Thomas grunted in agreement.
“So, what's the Dickens connection?”
“Friends. No real personal connection. He wrote that insanely
racist thing against John Rae, about the cannibalism, all because Jane Franklin asked. Or maybe Sophia Cracoft asked. Her niece or whatever. Everyone was in love with Sophia, right? But Tennyson—he was her nephew. He wrote the poem on the Franklin monument.”
“Yes, I know. . . .” He closed his eyes, remembering. “. . .
the white north has thy bones; and thou/Heroic sailor-soul/Art passing. . . .
” He opened his eyes again and paused long enough to allow Thomas to jump in with the rest of it. In the beginning of Thomas's Arctic obsession, this had been more often Franklin's approach—share facts and information, stay attuned, involved, keep it from becoming a “thing” for Thomas to escape into ever more deeply and obsessively in order to distance himself. Maybe that's all he needed now was to pick up more of that former attitude. Neutralize the obsession with coolness.

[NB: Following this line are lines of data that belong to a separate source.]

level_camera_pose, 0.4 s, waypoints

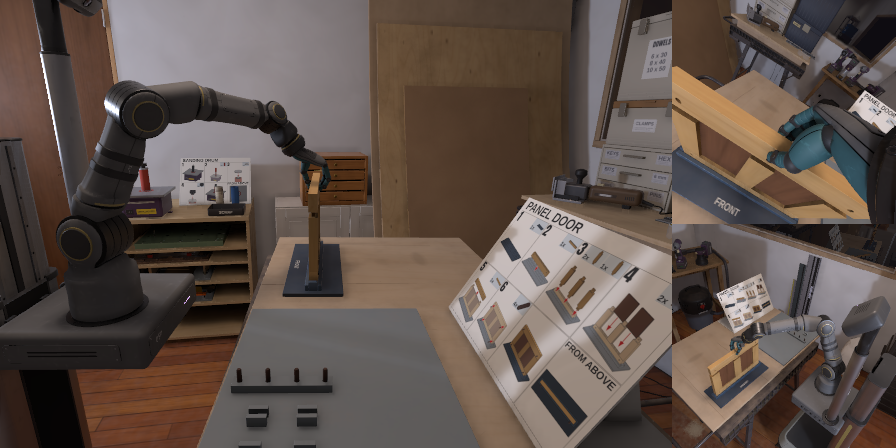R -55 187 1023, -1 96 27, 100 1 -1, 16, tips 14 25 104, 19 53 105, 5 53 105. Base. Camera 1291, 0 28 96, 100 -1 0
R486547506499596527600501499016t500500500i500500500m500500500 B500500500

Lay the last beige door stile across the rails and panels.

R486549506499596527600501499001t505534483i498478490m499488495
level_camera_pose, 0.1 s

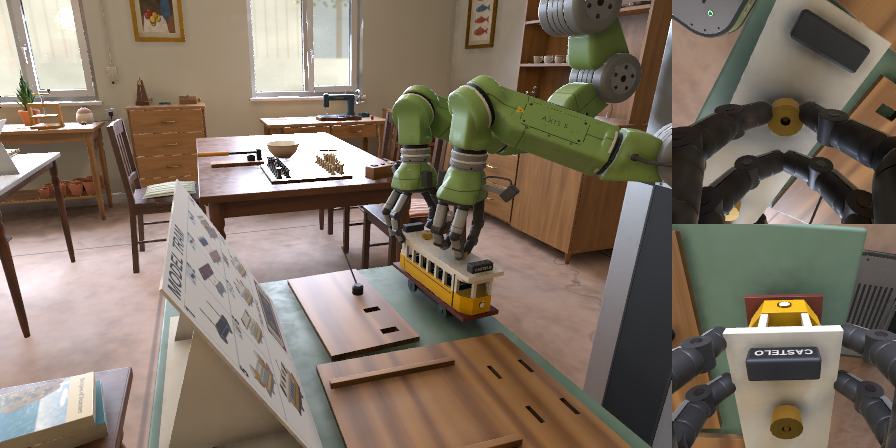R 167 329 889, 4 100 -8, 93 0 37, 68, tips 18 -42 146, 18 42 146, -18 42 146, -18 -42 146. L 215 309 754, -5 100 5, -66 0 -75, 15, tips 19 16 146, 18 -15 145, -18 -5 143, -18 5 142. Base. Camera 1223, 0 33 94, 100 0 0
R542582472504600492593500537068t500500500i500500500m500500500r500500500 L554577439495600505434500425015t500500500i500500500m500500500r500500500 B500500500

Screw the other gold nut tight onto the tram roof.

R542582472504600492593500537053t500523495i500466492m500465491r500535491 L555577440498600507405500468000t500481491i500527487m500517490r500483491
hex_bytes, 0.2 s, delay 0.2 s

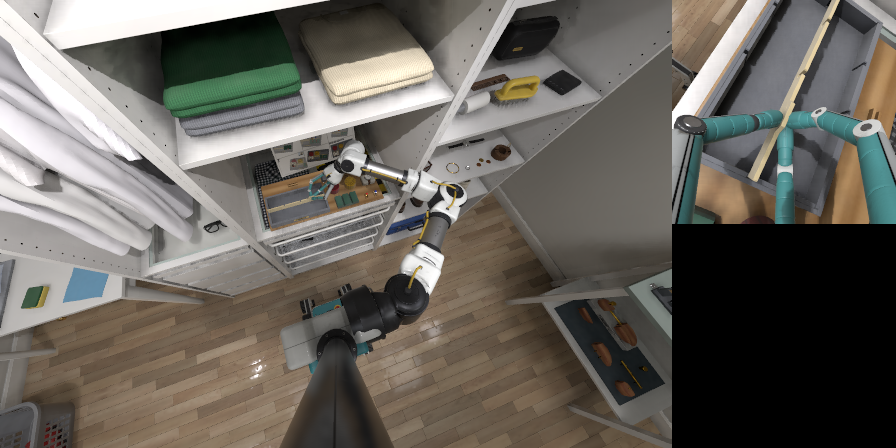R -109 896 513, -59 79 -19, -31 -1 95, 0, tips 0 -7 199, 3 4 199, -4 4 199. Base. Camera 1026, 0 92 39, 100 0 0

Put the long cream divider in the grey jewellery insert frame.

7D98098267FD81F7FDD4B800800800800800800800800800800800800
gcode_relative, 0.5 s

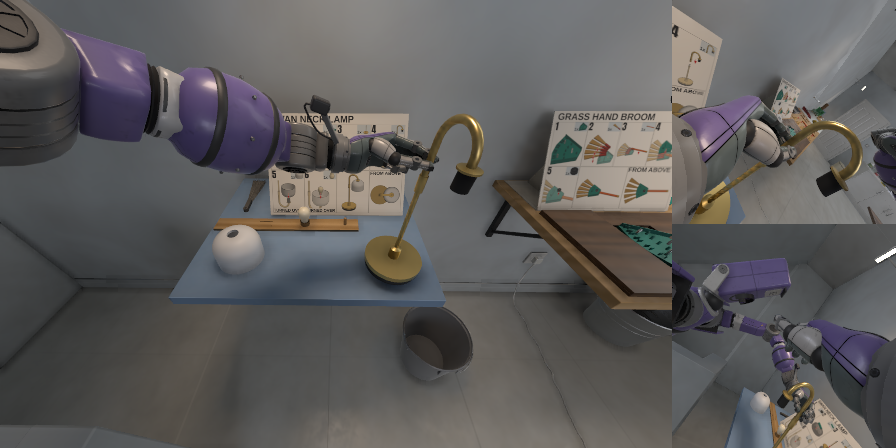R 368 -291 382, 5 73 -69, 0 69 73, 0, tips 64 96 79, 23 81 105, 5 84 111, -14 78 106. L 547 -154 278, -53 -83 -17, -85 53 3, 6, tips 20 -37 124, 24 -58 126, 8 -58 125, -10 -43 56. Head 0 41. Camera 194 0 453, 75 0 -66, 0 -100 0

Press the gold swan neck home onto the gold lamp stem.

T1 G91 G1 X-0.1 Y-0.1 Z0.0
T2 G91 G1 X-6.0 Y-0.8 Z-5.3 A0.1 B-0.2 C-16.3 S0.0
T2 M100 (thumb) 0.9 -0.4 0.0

“Just think,” Thomas forked up a mouthful of meat loaf. “Our distant long-lost cousin, Alfred, Lord Tennyson.”
“They are
not
our relatives, Thomas.”
Thomas continued chewing and did not meet eyes.
“Thomas, seriously.”
“OK, give it a rest. You think what
you
want, I'll think what I—”
“I think you're deluding yourself.” So much for coolness.
“Fine then, I'm deluding myself.” Thomas sniffed and wiped a hand under his nose. “So what?”
“Do you need a napkin?”
“I'm fine.”
“Anyway, it's what, like twenty years ago now since I was there, but I wish . . . I mean, if anyone had told me one day I'd be sharing quarters with a young man so obsessed by the Arctic and convinced of a personal connection with the legend of his tragic namesake . . . well, for one thing I doubt I would have believed it. But if I
had
believed, I'm sure I would have taken better notes. Fact is, though . . .” He trailed off, distracted by the recollected singsong rhythm of Tennyson's lines, and thinking, not for the first time, how much harder it was anymore to strike the rhetorical stance of the versifier, tinkerer with lines, the one with anything relevant to say in poetic form for the masses. Who cared about poets? Just beneath this was the ghost of the
girl he'd followed north to Shetland and their day together in Westminster Abbey, home of the Franklin monument—a day when the potency of poets and poetry had seemed to him anything
but
remote or obsolete; had seemed, in fact, palpably, terrifyingly real. Odd to be recollecting her a second time in so few hours when typically he did not think of her at all. Or, no, he thought of her constantly, often anyway, but never so directly—never the concrete image of her that now presented itself: the gauzy Indian skirts and loops of springy, dirty red-brown hair; the always intense and patchouli-covered, unwashed-hair smell of her, of both of them together, and their endless shared hand-rolled cigarettes. The whole Sule Skerry project had come to life there in that trip with her, or had its roots anyway in that much younger version of himself blown north of Unst to find her, and reading about changelings, selkies, betrayal, murder, sunlight hot on every stone. Yes, though surely he'd had no intention at the time of staking the next twenty-odd years of his so-called poetic ambitions teasing it out piece by piece, line by line, between jobs, marriage, children. Interruption upon interruption.